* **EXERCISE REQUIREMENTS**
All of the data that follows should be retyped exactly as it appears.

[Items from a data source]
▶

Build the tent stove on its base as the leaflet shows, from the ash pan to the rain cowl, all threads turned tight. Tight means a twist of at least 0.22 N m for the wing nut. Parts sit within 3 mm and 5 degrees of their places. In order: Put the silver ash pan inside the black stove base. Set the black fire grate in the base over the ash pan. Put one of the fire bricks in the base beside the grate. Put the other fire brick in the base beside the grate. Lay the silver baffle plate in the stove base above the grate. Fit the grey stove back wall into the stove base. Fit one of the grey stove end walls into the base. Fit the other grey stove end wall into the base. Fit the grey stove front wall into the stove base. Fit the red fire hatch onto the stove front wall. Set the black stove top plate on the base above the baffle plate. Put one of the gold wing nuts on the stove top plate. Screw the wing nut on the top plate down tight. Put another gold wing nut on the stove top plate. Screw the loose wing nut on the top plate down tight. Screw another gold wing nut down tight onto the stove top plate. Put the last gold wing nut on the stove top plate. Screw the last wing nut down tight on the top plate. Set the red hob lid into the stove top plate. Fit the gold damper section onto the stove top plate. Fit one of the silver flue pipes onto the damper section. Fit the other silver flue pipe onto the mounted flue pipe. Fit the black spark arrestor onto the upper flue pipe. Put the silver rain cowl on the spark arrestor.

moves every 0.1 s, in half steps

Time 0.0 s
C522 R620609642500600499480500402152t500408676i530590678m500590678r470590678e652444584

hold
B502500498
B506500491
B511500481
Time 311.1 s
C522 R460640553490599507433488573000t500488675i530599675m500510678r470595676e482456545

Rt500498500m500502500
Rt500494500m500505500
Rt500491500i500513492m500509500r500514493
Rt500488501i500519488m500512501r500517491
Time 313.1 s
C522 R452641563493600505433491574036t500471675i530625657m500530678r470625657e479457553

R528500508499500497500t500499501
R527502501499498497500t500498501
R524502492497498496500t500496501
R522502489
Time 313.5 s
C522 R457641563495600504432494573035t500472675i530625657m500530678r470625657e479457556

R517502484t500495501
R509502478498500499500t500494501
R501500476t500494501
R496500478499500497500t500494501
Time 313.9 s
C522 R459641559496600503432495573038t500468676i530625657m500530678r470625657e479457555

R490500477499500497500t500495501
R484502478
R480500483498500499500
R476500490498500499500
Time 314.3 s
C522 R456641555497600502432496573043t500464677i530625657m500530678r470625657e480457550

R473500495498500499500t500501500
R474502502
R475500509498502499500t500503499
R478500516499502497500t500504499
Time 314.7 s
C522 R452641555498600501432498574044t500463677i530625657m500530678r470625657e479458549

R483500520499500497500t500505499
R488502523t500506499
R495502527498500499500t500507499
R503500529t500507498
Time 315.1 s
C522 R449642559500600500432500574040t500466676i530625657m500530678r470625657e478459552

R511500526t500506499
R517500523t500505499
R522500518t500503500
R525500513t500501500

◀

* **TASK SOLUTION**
Build the tent stove on its base as the leaflet shows, from the ash pan to the rain cowl, all threads turned tight. Tight means a twist of at least 0.22 N m for the wing nut. Parts sit within 3 mm and 5 degrees of their places. In order: Put the silver ash pan inside the black stove base. Set the black fire grate in the base over the ash pan. Put one of the fire bricks in the base beside the grate. Put the other fire brick in the base beside the grate. Lay the silver baffle plate in the stove base above the grate. Fit the grey stove back wall into the stove base. Fit one of the grey stove end walls into the base. Fit the other grey stove end wall into the base. Fit the grey stove front wall into the stove base. Fit the red fire hatch onto the stove front wall. Set the black stove top plate on the base above the baffle plate. Put one of the gold wing nuts on the stove top plate. Screw the wing nut on the top plate down tight. Put another gold wing nut on the stove top plate. Screw the loose wing nut on the top plate down tight. Screw another gold wing nut down tight onto the stove top plate. Put the last gold wing nut on the stove top plate. Screw the last wing nut down tight on the top plate. Set the red hob lid into the stove top plate. Fit the gold damper section onto the stove top plate. Fit one of the silver flue pipes onto the damper section. Fit the other silver flue pipe onto the mounted flue pipe. Fit the black spark arrestor onto the upper flue pipe. Put the silver rain cowl on the spark arrestor.

moves every 0.1 s, in half steps

Time 0.0 s
C522 R620609642500600499480500402152t500408676i530590678m500590678r470590678e652444584

hold
B502500498
B506500491
B511500481
Time 311.1 s
C522 R460640553490599507433488573000t500488675i530599675m500510678r470595676e482456545

Rt500498500m500502500
Rt500494500m500505500
Rt500491500i500513492m500509500r500514493
Rt500488501i500519488m500512501r500517491
Time 313.1 s
C522 R452641563493600505433491574036t500471675i530625657m500530678r470625657e479457553

R528500508499500497500t500499501
R527502501499498497500t500498501
R524502492497498496500t500496501
R522502489
Time 313.5 s
C522 R457641563495600504432494573035t500472675i530625657m500530678r470625657e479457556

R517502484t500495501
R509502478498500499500t500494501
R501500476t500494501
R496500478499500497500t500494501
Time 313.9 s
C522 R459641559496600503432495573038t500468676i530625657m500530678r470625657e479457555

R490500477499500497500t500495501
R484502478
R480500483498500499500
R476500490498500499500
Time 314.3 s
C522 R456641555497600502432496573043t500464677i530625657m500530678r470625657e480457550

R473500495498500499500t500501500
R474502502
R475500509498502499500t500503499
R478500516499502497500t500504499
Time 314.7 s
C522 R452641555498600501432498574044t500463677i530625657m500530678r470625657e479458549

R483500520499500497500t500505499
R488502523t500506499
R495502527498500499500t500507499
R503500529t500507498
Time 315.1 s
C522 R449642559500600500432500574040t500466676i530625657m500530678r470625657e478459552

R511500526t500506499
R517500523t500505499
R522500518t500503500
R525500513t500501500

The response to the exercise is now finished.